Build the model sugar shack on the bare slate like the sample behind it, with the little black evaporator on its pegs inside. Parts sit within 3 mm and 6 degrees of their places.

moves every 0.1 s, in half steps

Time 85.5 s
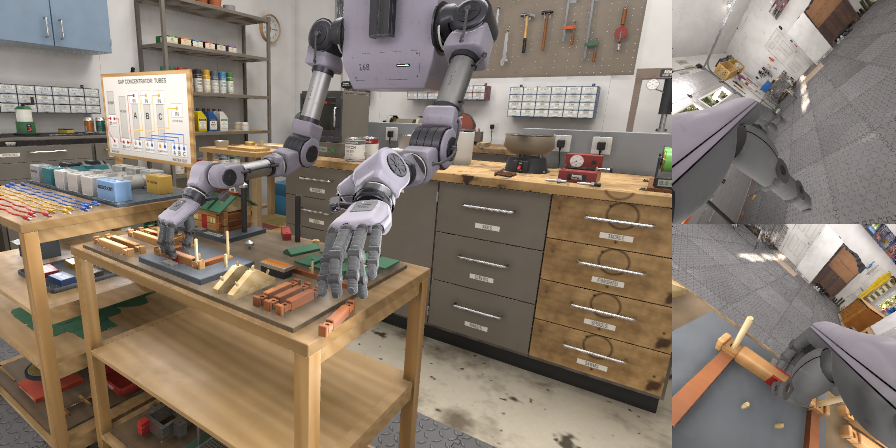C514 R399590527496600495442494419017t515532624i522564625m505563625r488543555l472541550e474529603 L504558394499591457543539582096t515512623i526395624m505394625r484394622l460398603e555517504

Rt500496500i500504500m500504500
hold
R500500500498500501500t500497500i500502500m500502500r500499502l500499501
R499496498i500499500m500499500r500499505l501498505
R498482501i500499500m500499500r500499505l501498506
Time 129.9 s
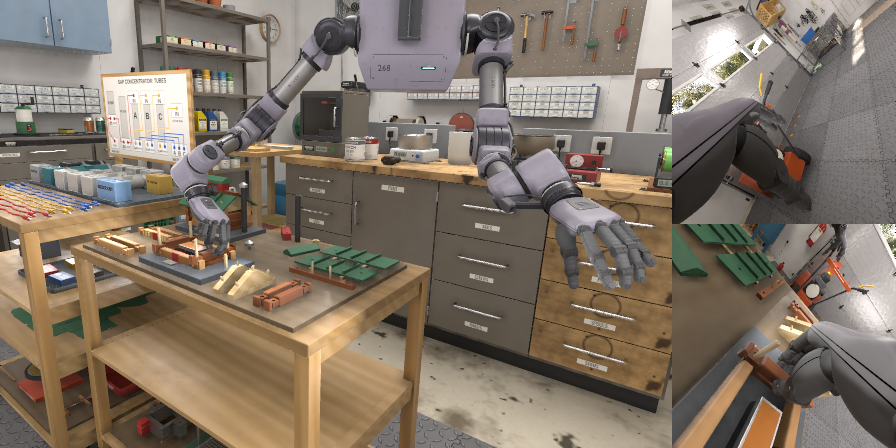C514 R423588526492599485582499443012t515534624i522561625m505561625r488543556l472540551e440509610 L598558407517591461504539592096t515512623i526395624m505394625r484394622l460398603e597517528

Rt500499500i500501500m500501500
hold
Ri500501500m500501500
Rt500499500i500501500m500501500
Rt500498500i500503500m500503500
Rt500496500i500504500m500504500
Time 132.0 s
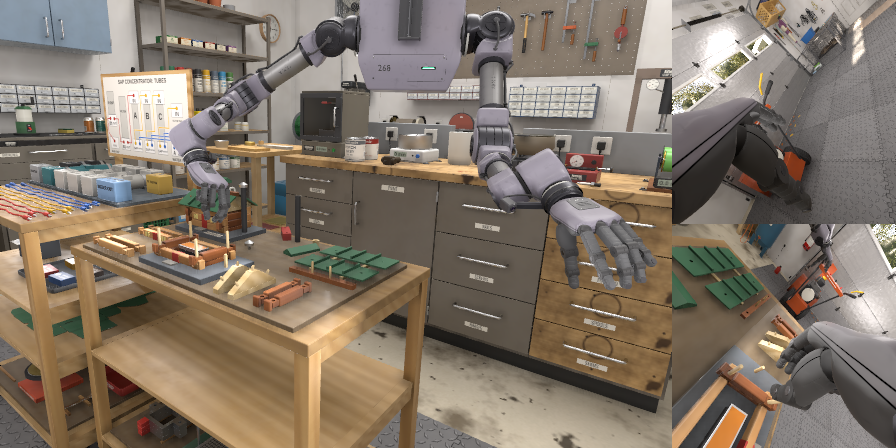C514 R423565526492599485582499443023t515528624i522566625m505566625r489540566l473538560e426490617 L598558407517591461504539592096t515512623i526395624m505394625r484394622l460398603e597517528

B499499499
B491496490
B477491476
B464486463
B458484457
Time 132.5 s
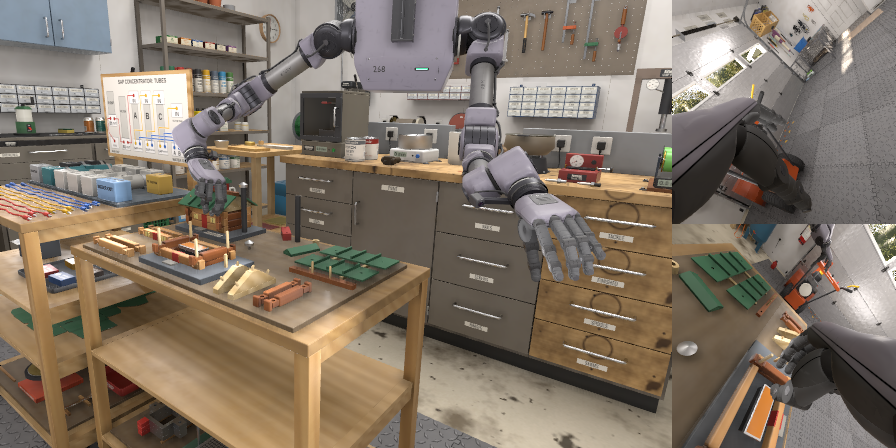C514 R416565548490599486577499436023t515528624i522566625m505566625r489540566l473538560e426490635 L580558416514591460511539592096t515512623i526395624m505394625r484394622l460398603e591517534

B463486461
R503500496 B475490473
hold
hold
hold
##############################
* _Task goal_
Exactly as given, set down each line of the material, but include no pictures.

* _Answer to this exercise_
Build the model sugar shack on the bare slate like the sample behind it, with the little black evaporator on its pegs inside. Parts sit within 3 mm and 6 degrees of their places.

moves every 0.1 s, in half steps

Time 85.5 s
C514 R399590527496600495442494419017t515532624i522564625m505563625r488543555l472541550e474529603 L504558394499591457543539582096t515512623i526395624m505394625r484394622l460398603e555517504

Rt500496500i500504500m500504500
hold
R500500500498500501500t500497500i500502500m500502500r500499502l500499501
R499496498i500499500m500499500r500499505l501498505
R498482501i500499500m500499500r500499505l501498506
Time 129.9 s
C514 R423588526492599485582499443012t515534624i522561625m505561625r488543556l472540551e440509610 L598558407517591461504539592096t515512623i526395624m505394625r484394622l460398603e597517528

Rt500499500i500501500m500501500
hold
Ri500501500m500501500
Rt500499500i500501500m500501500
Rt500498500i500503500m500503500
Rt500496500i500504500m500504500
Time 132.0 s
C514 R423565526492599485582499443023t515528624i522566625m505566625r489540566l473538560e426490617 L598558407517591461504539592096t515512623i526395624m505394625r484394622l460398603e597517528

B499499499
B491496490
B477491476
B464486463
B458484457
Time 132.5 s
C514 R416565548490599486577499436023t515528624i522566625m505566625r489540566l473538560e426490635 L580558416514591460511539592096t515512623i526395624m505394625r484394622l460398603e591517534

B463486461
R503500496 B475490473
hold
hold
hold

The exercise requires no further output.